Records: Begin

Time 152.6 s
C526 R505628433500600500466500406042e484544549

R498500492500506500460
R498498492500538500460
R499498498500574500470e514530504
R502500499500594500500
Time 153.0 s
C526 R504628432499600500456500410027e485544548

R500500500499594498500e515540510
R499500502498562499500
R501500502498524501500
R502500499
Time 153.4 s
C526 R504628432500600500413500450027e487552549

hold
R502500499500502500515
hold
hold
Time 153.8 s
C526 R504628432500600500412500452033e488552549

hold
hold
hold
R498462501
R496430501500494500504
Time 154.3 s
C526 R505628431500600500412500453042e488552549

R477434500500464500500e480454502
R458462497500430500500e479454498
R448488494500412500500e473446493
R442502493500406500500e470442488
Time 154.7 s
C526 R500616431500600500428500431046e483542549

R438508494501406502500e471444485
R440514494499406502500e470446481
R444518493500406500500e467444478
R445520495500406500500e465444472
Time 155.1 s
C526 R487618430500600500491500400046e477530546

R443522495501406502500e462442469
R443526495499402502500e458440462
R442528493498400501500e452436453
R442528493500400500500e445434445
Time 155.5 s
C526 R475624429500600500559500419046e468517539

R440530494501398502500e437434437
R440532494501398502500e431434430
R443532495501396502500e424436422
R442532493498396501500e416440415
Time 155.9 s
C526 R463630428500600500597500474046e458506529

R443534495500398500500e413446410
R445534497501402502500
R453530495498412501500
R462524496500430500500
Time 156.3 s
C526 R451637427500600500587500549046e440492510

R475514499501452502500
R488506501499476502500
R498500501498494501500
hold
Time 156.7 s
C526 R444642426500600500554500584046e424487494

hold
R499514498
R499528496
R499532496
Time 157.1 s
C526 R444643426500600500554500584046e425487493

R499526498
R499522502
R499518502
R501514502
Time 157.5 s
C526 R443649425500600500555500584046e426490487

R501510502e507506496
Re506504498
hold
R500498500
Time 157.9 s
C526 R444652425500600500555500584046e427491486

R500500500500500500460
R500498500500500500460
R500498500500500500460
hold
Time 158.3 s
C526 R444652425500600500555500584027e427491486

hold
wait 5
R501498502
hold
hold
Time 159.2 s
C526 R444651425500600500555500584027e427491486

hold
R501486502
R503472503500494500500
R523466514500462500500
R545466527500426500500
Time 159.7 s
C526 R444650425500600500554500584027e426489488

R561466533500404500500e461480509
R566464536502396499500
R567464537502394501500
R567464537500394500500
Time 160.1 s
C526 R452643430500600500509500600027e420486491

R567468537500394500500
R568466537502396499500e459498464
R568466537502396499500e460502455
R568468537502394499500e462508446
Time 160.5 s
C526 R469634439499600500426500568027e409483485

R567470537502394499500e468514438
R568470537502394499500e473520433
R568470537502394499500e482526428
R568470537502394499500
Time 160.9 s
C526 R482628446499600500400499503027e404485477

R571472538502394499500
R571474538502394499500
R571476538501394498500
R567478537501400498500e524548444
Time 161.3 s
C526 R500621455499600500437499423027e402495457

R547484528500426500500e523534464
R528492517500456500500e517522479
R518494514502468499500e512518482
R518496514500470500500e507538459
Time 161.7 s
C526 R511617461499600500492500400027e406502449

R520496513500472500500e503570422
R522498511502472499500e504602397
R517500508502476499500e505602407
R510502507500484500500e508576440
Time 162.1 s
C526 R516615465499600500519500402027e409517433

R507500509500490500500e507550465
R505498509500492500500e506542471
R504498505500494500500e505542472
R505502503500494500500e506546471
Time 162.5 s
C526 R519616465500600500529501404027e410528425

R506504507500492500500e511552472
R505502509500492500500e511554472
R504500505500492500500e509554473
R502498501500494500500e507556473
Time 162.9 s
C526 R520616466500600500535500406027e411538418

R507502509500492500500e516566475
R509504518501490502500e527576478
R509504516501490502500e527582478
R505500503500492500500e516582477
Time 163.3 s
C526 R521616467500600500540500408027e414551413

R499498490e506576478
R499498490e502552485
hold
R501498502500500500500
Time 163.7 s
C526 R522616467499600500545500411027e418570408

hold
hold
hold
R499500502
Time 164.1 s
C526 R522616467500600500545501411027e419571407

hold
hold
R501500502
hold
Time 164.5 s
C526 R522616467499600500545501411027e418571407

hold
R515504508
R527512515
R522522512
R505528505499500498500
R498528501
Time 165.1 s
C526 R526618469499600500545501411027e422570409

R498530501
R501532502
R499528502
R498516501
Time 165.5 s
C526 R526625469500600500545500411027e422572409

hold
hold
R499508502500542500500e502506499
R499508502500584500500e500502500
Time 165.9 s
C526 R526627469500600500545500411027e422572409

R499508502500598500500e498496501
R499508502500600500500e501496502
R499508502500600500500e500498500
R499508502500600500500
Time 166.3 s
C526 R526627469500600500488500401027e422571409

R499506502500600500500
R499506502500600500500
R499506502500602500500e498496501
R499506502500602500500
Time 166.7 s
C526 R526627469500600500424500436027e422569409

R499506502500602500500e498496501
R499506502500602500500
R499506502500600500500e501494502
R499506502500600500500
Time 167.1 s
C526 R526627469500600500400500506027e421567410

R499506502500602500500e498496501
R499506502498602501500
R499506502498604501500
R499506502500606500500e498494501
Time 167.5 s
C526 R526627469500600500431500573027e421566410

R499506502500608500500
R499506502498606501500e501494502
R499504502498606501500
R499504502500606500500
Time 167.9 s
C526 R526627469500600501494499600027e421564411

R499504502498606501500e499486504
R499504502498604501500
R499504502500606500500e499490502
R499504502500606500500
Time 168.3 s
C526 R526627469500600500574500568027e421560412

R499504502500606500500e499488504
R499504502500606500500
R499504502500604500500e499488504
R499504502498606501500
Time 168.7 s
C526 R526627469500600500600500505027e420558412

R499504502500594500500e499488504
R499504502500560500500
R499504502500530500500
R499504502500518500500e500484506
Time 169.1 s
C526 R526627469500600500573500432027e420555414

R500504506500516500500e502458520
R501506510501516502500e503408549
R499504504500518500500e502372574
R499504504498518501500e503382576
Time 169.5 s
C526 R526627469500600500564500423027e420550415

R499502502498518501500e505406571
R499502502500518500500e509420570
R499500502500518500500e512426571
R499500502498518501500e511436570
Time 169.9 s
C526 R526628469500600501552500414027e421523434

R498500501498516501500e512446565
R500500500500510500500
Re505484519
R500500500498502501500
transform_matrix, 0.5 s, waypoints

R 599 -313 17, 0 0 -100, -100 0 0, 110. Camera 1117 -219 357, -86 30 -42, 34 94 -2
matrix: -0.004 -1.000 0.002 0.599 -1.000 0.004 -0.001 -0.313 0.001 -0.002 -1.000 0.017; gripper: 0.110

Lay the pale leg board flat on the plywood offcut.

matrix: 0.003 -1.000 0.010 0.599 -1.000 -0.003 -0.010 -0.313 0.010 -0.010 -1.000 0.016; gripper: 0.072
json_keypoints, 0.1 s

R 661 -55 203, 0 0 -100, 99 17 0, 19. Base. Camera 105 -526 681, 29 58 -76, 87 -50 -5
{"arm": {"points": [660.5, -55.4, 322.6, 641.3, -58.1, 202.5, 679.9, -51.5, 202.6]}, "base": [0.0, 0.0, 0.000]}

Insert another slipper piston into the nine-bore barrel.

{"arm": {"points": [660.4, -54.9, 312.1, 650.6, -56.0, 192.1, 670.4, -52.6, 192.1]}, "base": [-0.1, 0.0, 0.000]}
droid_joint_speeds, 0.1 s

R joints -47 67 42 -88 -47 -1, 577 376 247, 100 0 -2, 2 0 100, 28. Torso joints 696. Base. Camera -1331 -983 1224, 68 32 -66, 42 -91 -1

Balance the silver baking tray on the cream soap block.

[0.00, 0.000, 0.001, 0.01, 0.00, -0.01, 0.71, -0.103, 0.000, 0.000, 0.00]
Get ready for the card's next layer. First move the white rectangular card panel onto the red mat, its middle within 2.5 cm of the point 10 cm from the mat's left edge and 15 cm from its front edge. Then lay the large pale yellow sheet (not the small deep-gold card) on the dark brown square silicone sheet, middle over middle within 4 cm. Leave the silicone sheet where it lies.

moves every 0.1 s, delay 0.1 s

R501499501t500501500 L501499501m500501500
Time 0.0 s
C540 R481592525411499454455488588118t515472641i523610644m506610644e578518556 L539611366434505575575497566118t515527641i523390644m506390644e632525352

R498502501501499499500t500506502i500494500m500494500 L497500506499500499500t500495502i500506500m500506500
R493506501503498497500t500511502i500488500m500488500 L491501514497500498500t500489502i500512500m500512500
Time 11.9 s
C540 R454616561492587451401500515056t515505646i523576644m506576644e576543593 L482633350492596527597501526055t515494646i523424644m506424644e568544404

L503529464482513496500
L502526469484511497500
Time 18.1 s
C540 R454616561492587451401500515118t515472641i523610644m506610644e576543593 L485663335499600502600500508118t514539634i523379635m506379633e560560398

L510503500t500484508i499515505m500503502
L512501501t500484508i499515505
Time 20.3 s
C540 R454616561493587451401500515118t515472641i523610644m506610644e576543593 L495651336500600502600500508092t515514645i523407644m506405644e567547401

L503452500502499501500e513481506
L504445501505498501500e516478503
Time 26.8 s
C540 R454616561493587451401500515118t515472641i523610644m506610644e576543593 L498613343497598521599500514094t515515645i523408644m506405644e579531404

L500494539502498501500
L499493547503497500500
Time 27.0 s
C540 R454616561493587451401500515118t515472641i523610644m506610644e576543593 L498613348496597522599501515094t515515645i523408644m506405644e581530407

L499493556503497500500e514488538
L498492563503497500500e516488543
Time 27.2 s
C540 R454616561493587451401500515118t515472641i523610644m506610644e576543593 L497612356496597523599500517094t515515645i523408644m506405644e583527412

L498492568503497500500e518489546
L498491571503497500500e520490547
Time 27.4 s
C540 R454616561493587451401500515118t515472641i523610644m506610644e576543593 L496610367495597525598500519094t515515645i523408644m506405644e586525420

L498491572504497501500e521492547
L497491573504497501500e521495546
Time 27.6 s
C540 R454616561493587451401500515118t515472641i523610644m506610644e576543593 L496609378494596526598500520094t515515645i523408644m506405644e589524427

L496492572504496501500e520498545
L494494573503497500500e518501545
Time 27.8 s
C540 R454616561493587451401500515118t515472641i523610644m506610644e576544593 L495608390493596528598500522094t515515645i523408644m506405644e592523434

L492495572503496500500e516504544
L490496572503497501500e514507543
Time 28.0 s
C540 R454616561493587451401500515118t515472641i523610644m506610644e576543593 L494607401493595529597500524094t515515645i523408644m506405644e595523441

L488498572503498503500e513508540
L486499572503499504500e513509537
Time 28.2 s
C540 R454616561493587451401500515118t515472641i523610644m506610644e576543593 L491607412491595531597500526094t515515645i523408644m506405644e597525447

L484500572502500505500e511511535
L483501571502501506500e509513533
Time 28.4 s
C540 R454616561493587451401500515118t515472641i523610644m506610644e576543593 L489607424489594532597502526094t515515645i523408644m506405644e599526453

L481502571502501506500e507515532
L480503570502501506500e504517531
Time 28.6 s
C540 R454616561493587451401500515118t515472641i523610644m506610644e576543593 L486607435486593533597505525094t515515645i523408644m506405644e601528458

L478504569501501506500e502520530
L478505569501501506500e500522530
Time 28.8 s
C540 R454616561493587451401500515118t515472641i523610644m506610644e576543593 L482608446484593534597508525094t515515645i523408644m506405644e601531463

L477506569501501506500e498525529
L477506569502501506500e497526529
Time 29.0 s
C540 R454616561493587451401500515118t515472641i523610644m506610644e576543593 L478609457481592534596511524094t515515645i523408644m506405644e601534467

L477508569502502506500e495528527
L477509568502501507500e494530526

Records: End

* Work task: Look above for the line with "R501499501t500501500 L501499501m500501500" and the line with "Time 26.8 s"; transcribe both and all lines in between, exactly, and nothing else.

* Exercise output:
R501499501t500501500 L501499501m500501500
Time 0.0 s
C540 R481592525411499454455488588118t515472641i523610644m506610644e578518556 L539611366434505575575497566118t515527641i523390644m506390644e632525352

R498502501501499499500t500506502i500494500m500494500 L497500506499500499500t500495502i500506500m500506500
R493506501503498497500t500511502i500488500m500488500 L491501514497500498500t500489502i500512500m500512500
Time 11.9 s
C540 R454616561492587451401500515056t515505646i523576644m506576644e576543593 L482633350492596527597501526055t515494646i523424644m506424644e568544404

L503529464482513496500
L502526469484511497500
Time 18.1 s
C540 R454616561492587451401500515118t515472641i523610644m506610644e576543593 L485663335499600502600500508118t514539634i523379635m506379633e560560398

L510503500t500484508i499515505m500503502
L512501501t500484508i499515505
Time 20.3 s
C540 R454616561493587451401500515118t515472641i523610644m506610644e576543593 L495651336500600502600500508092t515514645i523407644m506405644e567547401

L503452500502499501500e513481506
L504445501505498501500e516478503
Time 26.8 s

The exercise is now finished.